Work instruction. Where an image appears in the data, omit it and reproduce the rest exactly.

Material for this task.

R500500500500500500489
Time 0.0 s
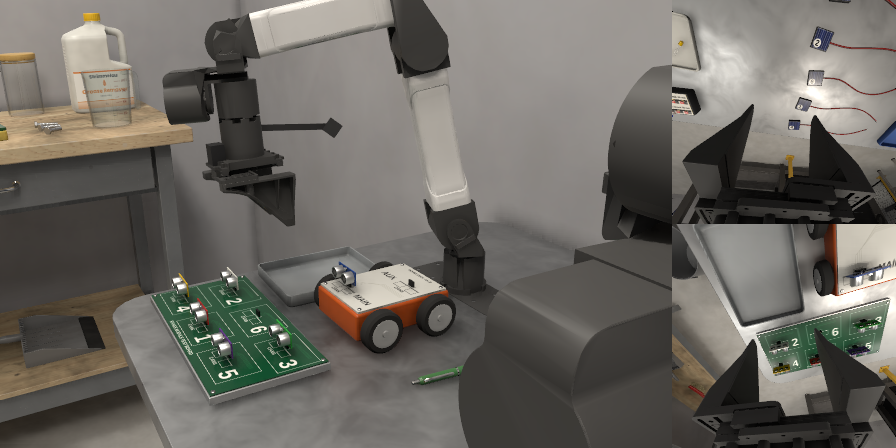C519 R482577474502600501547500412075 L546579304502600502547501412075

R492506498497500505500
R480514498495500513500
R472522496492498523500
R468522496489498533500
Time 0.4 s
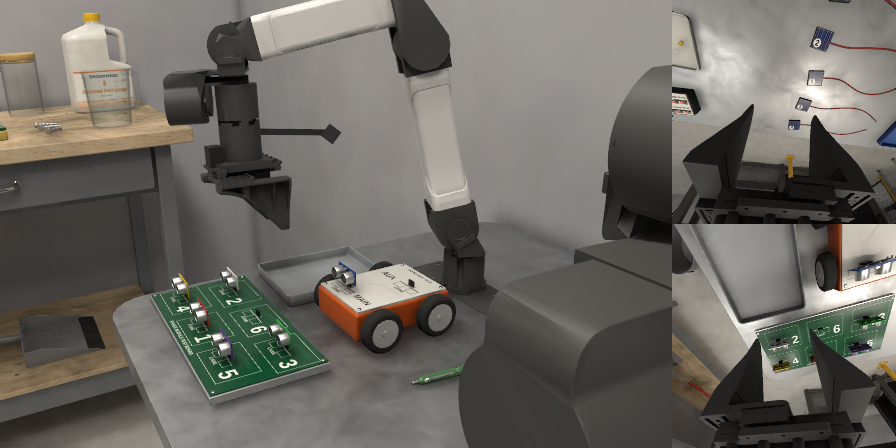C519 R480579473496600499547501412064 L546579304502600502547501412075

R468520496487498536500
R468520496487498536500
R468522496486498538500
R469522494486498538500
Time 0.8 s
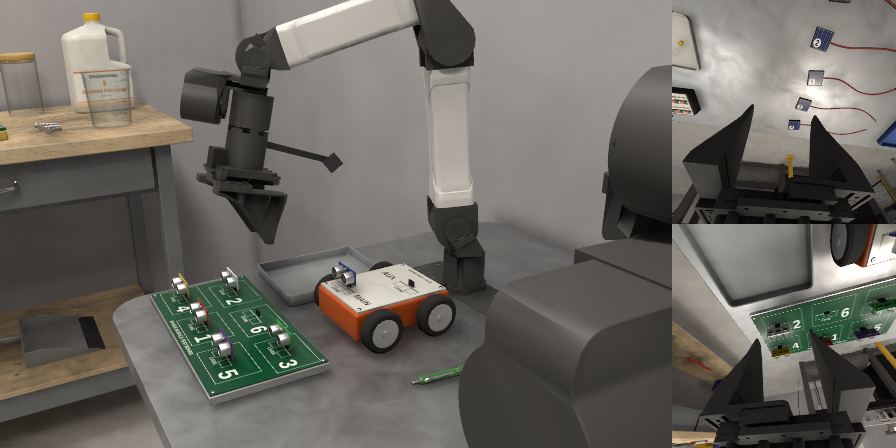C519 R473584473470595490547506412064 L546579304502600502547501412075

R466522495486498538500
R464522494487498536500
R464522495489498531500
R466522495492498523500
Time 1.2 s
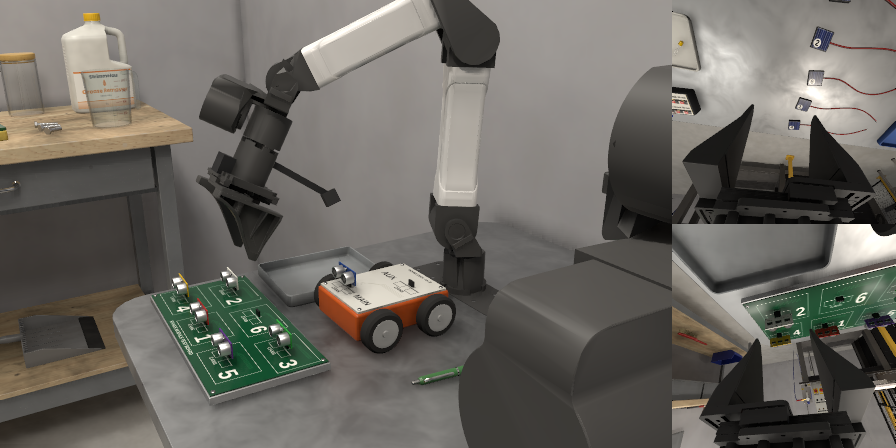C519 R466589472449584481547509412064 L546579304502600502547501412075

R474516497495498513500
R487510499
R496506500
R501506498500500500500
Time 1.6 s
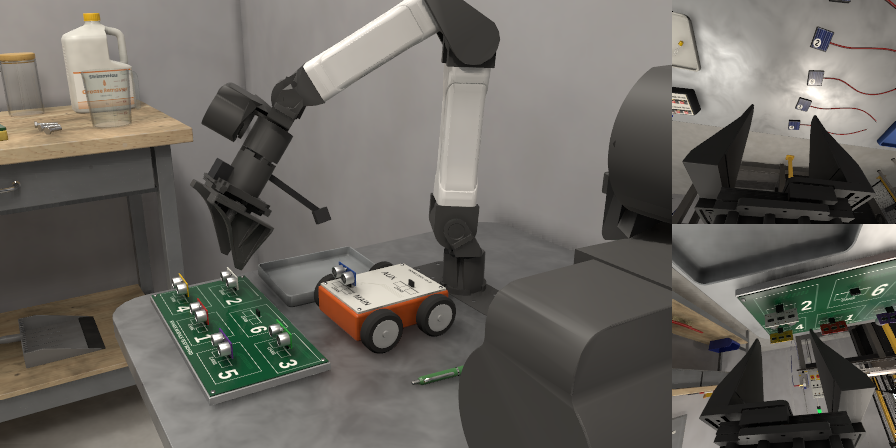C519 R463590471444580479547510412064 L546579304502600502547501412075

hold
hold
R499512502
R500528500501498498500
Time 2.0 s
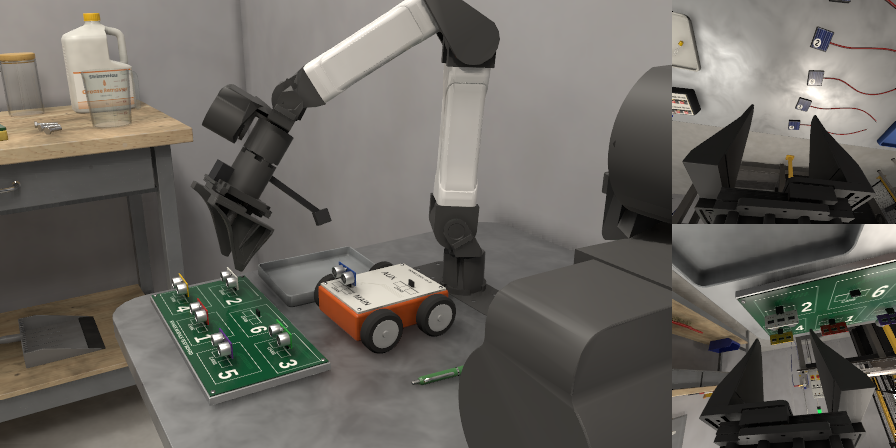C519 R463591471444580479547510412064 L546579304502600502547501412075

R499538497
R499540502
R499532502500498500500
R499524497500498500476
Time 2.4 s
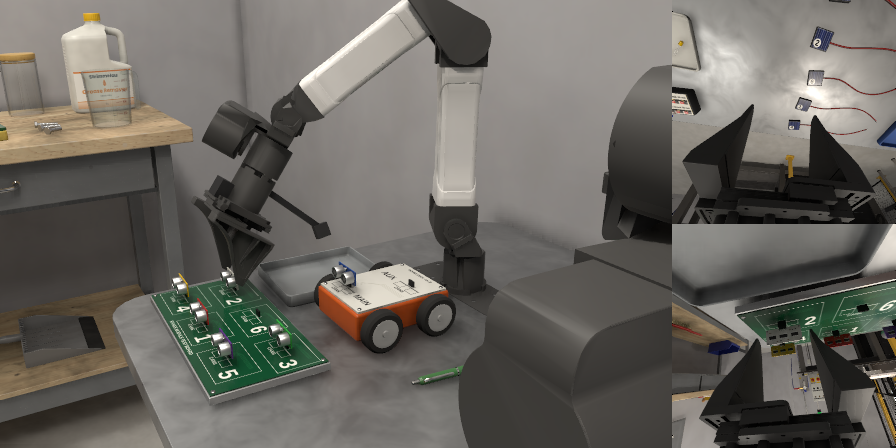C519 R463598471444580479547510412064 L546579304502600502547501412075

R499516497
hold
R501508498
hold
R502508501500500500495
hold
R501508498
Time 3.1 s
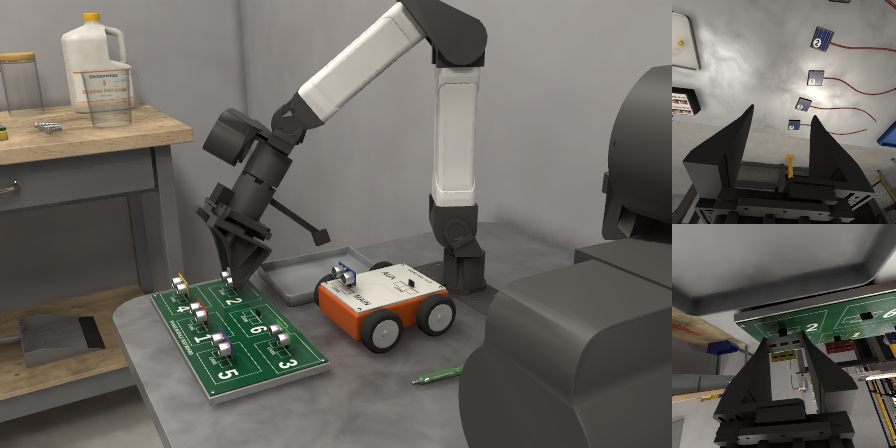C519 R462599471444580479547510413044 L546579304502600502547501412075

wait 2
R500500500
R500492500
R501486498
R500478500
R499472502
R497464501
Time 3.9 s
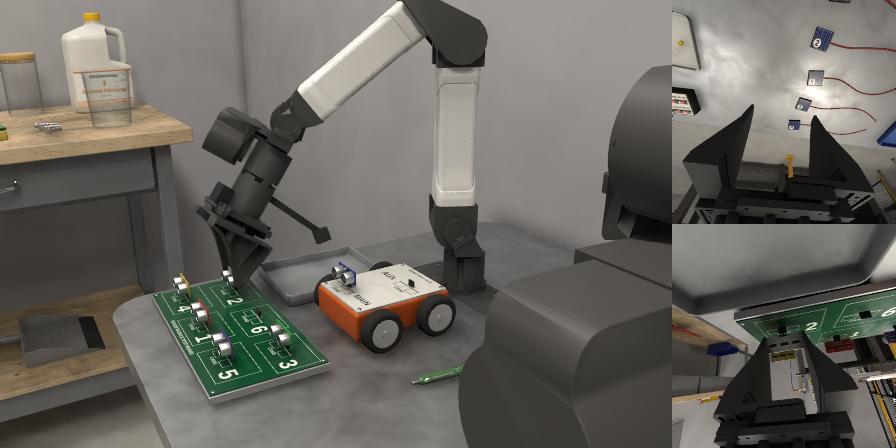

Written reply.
R500500500500500500489
Time 0.0 s
C519 R482577474502600501547500412075 L546579304502600502547501412075

R492506498497500505500
R480514498495500513500
R472522496492498523500
R468522496489498533500
Time 0.4 s
C519 R480579473496600499547501412064 L546579304502600502547501412075

R468520496487498536500
R468520496487498536500
R468522496486498538500
R469522494486498538500
Time 0.8 s
C519 R473584473470595490547506412064 L546579304502600502547501412075

R466522495486498538500
R464522494487498536500
R464522495489498531500
R466522495492498523500
Time 1.2 s
C519 R466589472449584481547509412064 L546579304502600502547501412075

R474516497495498513500
R487510499
R496506500
R501506498500500500500
Time 1.6 s
C519 R463590471444580479547510412064 L546579304502600502547501412075

hold
hold
R499512502
R500528500501498498500
Time 2.0 s
C519 R463591471444580479547510412064 L546579304502600502547501412075

R499538497
R499540502
R499532502500498500500
R499524497500498500476
Time 2.4 s
C519 R463598471444580479547510412064 L546579304502600502547501412075

R499516497
hold
R501508498
hold
R502508501500500500495
hold
R501508498
Time 3.1 s
C519 R462599471444580479547510413044 L546579304502600502547501412075

wait 2
R500500500
R500492500
R501486498
R500478500
R499472502
R497464501
Time 3.9 s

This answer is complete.